Assim, ao final desta breve análise, pode-se concluir, com base no anteriormente salientado, que o artigo 38 da lei 9.605/98 proíbe as condutas de destruir, danificar ou utilizar com infringência das normas de proteção, vegetação cerrada, que cobre uma grande extensão de terras e é composta por árvores de grande porte, não sendo aplicável quando o dano ocorre em pequena área ou em qualquer outra espécie de vegetação (rasteira, arbustiva, etc).




Como se vê, fala-se em árvores de "grande porte", mas aí surgem outras dúvidas:

- Quais as dimensões (diâmetro do tronco, altura, diâmetro da copa) que poderiam ser consideradas parâmetros para a classificação de árvores como de grande porte?

- A classificação, tendo-se em conta os vários ecosssitemas brasileiros, teria que partir das realidades locais?

Ademais, seria necessário levar-se em consideração a "densidade", isto é, o número de espécies de grande porte presentes em determinado espaço?

Todas essas questões ganham importância ante a exigência, em qualquer estado democrático de direito, do "devido processo legal", ou seja, do direito à ampla defesa e contraditório, quer nos processos administrativos, cíveis ou penais.


Voltando-se à Ilha de Santa Catarina:


- Teriam os navegadores, que nos visitaram desde os primeiros contatos, encontrado árvores de grande porte?

- O que temos por aqui não passam de "capoeirões", por força, até mesmo, da prolongada antropização?


- Seria possível identificar-se alguma floresta, isto é formações vegetais que incluam exemplares de grande porte?


- Espécies como o garapuvu, a canela preta, o olandi, dentre outros sabidamente existentes aqui na Ilha, podem ser consideradas de grande porte? 
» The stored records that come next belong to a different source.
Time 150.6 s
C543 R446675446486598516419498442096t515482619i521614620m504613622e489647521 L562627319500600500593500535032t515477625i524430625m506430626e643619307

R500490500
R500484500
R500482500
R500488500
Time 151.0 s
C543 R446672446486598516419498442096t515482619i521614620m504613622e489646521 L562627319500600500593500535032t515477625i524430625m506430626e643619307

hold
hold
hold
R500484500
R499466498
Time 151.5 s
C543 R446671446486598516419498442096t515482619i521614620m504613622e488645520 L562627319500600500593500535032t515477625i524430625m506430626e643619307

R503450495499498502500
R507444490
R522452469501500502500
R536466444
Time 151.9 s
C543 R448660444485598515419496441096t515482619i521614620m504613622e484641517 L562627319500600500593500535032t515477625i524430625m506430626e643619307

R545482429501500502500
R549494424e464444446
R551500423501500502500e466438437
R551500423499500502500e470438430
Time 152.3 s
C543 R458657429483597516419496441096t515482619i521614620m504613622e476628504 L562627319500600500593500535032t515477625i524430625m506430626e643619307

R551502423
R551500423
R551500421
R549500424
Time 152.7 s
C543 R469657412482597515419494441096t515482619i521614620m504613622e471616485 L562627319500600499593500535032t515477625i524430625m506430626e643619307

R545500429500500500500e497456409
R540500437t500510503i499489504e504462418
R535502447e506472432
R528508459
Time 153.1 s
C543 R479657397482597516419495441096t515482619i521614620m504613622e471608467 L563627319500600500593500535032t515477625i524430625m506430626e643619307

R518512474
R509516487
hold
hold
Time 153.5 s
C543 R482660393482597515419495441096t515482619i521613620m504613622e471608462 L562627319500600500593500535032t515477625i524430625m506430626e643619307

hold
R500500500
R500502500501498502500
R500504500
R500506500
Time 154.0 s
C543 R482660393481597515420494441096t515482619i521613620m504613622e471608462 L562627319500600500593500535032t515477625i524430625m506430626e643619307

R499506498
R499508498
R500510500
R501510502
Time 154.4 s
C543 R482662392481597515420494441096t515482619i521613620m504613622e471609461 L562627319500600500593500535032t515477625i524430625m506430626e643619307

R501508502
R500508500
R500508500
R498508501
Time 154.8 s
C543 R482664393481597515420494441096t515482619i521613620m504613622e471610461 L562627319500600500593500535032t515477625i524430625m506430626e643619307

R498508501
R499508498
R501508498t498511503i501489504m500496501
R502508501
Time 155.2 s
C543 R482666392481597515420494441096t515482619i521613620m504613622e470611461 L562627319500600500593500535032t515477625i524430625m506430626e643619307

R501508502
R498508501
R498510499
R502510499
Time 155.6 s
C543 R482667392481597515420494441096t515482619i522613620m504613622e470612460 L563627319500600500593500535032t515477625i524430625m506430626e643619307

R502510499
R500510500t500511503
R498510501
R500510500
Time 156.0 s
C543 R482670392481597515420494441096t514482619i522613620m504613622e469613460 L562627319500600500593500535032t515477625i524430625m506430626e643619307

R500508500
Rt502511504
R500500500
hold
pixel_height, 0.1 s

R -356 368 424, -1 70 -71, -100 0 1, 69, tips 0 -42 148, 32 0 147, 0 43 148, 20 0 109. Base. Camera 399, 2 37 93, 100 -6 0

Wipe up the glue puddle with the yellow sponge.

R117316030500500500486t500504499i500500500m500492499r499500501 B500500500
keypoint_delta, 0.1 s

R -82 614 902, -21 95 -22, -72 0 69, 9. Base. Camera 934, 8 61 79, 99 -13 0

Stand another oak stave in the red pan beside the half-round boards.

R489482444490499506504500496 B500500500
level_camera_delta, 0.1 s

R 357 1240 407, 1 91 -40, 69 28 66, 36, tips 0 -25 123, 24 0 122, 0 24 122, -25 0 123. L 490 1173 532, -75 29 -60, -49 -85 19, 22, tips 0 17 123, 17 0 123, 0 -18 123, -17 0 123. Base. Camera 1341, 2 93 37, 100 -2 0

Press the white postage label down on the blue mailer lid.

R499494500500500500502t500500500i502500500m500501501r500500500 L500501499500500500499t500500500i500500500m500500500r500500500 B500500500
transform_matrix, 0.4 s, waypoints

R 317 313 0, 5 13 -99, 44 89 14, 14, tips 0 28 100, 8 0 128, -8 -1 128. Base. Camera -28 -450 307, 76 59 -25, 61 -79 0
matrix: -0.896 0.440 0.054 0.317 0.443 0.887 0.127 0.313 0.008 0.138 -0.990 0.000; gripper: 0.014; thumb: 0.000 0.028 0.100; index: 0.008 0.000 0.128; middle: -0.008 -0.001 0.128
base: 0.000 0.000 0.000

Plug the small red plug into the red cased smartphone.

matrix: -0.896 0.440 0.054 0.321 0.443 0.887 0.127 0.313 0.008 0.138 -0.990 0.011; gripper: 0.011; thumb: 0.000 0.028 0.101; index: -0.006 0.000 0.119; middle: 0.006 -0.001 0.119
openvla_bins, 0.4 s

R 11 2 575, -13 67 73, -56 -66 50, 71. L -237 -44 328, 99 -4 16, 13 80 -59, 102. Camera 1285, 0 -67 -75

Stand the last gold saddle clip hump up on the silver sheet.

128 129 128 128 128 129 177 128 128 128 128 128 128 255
Cumpre lembrar que um dos bairros da  Capital, citados pomr vários visitantes, (como TAUNAY, por exemplo), no século XIX, era denominado "Mato Grosso", existindo remanescentes de tal mata na encosta de morro da região do Hospital de  Caridade. 

Ainda: recentemente,foi sancionada a lei municipal de n. 10.530/2019, onde se pode ler: 


Art. 7º No MONA da Lagoa do Peri fica proibido:
 

 (...)

IV - Animais domésticos nas trilhas, lagoa, orla da lagoa, faixa de praia e áreas de florestas nativas.


Como se vê, o legislador municipal e o Prefeito GEAN MARQUES LOUREIRO, admitem a existência de florestas nativas na Ilha de SC, pelo menos na região que aquela lei busca tutelar. O que não sei é se atentaram para o conceito de árvores  de grande porte exigido para a configuração de floresta, dentre outros aspectos acima aventados.